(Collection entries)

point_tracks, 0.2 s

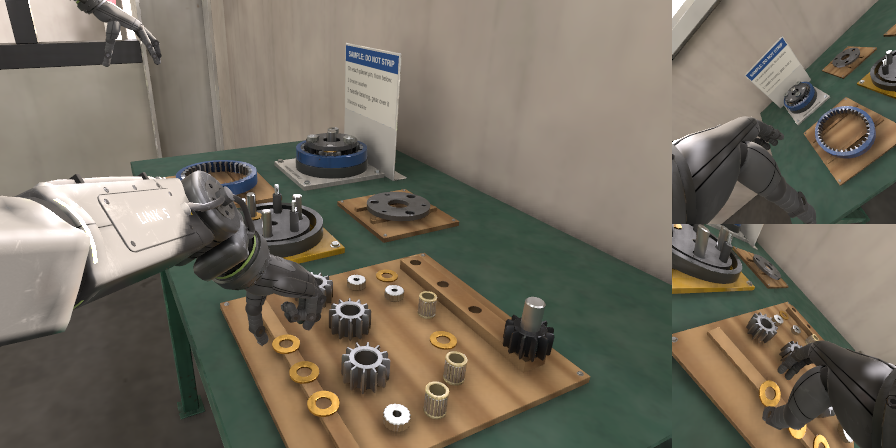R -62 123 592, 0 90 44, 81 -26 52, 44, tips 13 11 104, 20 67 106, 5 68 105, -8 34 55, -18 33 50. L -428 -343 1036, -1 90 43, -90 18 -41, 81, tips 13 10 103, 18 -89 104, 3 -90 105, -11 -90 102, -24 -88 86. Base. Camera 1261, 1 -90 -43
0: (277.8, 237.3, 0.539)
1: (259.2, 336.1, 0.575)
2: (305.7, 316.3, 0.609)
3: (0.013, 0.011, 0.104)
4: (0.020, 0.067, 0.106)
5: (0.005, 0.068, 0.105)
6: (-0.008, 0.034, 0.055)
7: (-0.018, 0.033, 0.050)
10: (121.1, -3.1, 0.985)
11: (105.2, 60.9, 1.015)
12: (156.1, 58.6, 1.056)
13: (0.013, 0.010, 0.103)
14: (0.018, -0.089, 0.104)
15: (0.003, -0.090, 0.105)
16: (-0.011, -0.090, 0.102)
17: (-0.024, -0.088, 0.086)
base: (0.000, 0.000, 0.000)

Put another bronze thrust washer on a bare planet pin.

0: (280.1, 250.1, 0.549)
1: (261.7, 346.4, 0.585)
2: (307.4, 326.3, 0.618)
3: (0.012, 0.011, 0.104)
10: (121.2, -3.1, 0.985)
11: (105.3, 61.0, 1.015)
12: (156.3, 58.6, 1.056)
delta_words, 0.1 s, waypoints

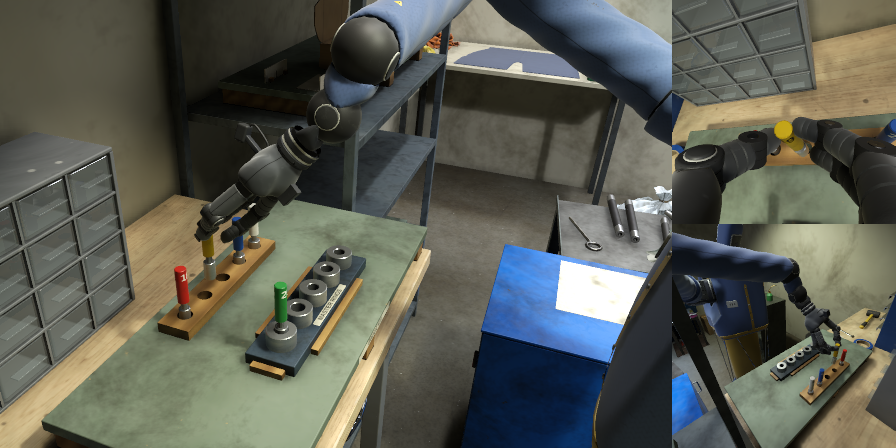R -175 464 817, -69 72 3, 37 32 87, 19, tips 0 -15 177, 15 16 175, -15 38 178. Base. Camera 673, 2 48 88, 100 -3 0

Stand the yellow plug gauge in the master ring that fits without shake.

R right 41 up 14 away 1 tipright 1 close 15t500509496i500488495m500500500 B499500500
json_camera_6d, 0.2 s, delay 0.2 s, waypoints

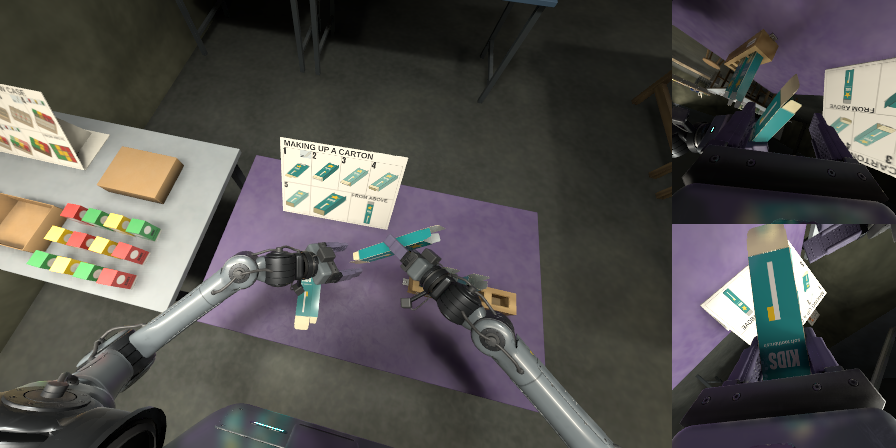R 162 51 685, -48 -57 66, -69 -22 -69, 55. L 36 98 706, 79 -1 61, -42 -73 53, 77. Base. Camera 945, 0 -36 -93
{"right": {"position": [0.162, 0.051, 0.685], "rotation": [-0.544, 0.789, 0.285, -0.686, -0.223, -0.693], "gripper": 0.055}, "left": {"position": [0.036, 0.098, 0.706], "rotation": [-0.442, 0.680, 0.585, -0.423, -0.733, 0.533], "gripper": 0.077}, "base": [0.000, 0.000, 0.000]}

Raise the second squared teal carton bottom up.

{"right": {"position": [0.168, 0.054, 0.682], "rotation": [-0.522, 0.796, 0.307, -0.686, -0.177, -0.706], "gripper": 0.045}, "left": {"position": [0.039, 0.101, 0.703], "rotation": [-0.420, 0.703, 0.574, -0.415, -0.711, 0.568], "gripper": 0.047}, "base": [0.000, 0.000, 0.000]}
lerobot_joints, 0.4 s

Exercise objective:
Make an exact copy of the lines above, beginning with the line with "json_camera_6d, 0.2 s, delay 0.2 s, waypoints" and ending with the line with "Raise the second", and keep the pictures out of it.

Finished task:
json_camera_6d, 0.2 s, delay 0.2 s, waypoints

R 162 51 685, -48 -57 66, -69 -22 -69, 55. L 36 98 706, 79 -1 61, -42 -73 53, 77. Base. Camera 945, 0 -36 -93
{"right": {"position": [0.162, 0.051, 0.685], "rotation": [-0.544, 0.789, 0.285, -0.686, -0.223, -0.693], "gripper": 0.055}, "left": {"position": [0.036, 0.098, 0.706], "rotation": [-0.442, 0.680, 0.585, -0.423, -0.733, 0.533], "gripper": 0.077}, "base": [0.000, 0.000, 0.000]}

Raise the second squared teal carton bottom up.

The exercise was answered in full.